Заговоренные - страница 11
Сказать, что Ирка сошла с ума – это ничего не сказать. Она даже внешне изменилась. Впрочем, с этого всегда все и начинается.
– Лад, послушай, нет, ну послушай, – Ирка наклоняется ко мне через стол и жарко шепчет. – Ты видишь его?
– Кого? – спрашиваю я, положив руку на живот и нащупывая беспокойного Даньку, вот ведь брыкается.
– Кого, кого, – ворчит Ирка, – Илюшу, конечно.
– Илюшу?
– Ну да, вон он идет, погоди, я ему помашу, чтобы с нами сел.
Илья улыбается, завидев нас, подходит, ставит свой поднос на столик, усаживается, вальяжно закинув ногу на ногу. Что и говорить, умеет человек произвести впечатление, уж на Ирку-то точно. Вон как она на него смотрит, аж рот открыла.
– Привет, девчонки, как жизнь?
Илюша всегда в хорошем настроении, всегда излучает уверенность, хорошо с ним рядом, повезло его жене. Даже местные доктора в отделении относятся к нему уважительно, тем более что хирург он оказался от бога, что уж говорить про медсестер и пациенток.

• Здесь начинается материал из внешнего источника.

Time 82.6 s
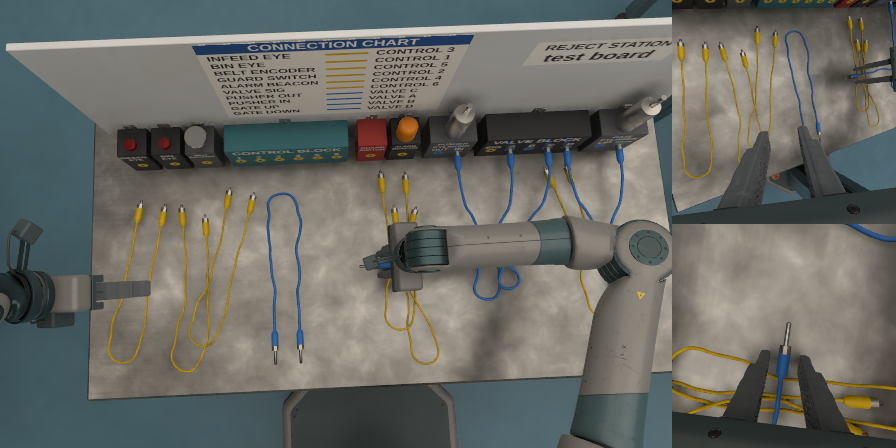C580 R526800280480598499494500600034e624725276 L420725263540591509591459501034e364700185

Про руки его по больнице легенды ходили, рассказывали, что он умеет руками любую боль заговорить. Положит, бывало, руки на живот, голову так по-особенному к плечу наклонит…
Руки, если приглядеться, ничего в них особенного и не было. Небольшие, а пальцы длинные. Разве что – нежные. Пожалуй, очень даже нежные. Я же помню, как пациентки таяли от его рук.
Вот и Ирка моя тает. Заглядывает в нахальные оливковые глаза и тает, а чего, спрашивается, ах ты, дурочка.
Илюша оборачивается ко мне и подмигивает:
– Как там наш сын полка?
Данькой интересуется, и я уже готова простить Илюше профессиональные навыки сердцееда и даже расцеловать. И как он это умеет, а?
– Брыкается, – отвечаю я, – то пяткой, то локтем, непоседа.
– Это правильно, – кивает Илюша, – парень не должен на одном месте сидеть. Парень должен жизнью интересоваться, брать ее в оборот, объезжать, как…
Он прерывает сам себя, оборачивается к Ирке.
– Ну, а как поживает наша Иринка Слезинка?
И смотрит на нее. Смотрит не так, как слова говорит. Будто во взгляде его совсем другие слова. О другом. И обещают другое.
Мне вдруг становится ясно, откуда появилось выражение «положил на нее глаз». Истинно так – положил, положил, как пить дать.
И тут наступает пауза в нашем разговоре, недолгая вроде, а особенная, когда кажется, что двое молчащих начинают при всех раздеваться.
– Почему же это я – Слезинка? – говорит наконец Ирка, говорит «на автомате» первое, что приходит в голову, а у самой в глазах огонь, да и не глаза это вовсе, а жажда, страсть, рассвет над Старым городом.
– Потому что глаза у тебя такие, – кивает Илюша, ищет ложку, находит, начинает есть суп.
– Какие? – замирает Ирка, забывая про обед, а заодно и про ужин.
– Будто рассвет над Старым городом, – говорит он, берет салфетку, промакивает губы.
Ирка смотрит на его губы и ничего не отвечает. Ждет. И чего ждет, глупая?
Илюша этот безвыходно женат, плюс две дочки-погодки. И пусть жена его пока в России, но через две недели приезжает, он сам рассказывал, и это навсегда.
Ох, Ирка, Ирка.
– Кстати, – восклицает Илюша, будто эта мысль ему только-только пришла в голову, – а знаете что, девчонки? Кто хочет со мной пойти встречать рассвет на крышах Старого города? Есть такая экскурсия.
Ирка шепчет:
– Я хочу.
Закашливается, поперхивается, чуть отдышалась, повторяет уже громче:
– Я хочу. А когда?
Я смотрю на этих двоих, а вижу город в розовой постели, купола его – как головы – одна подле другой, стены его – как руки обнимающие, да так крепко, что не расцепить, небо над ним – крыша для влюбленных, солнце, только-только появившееся из-за горизонта, – шепот, переходящий в крик.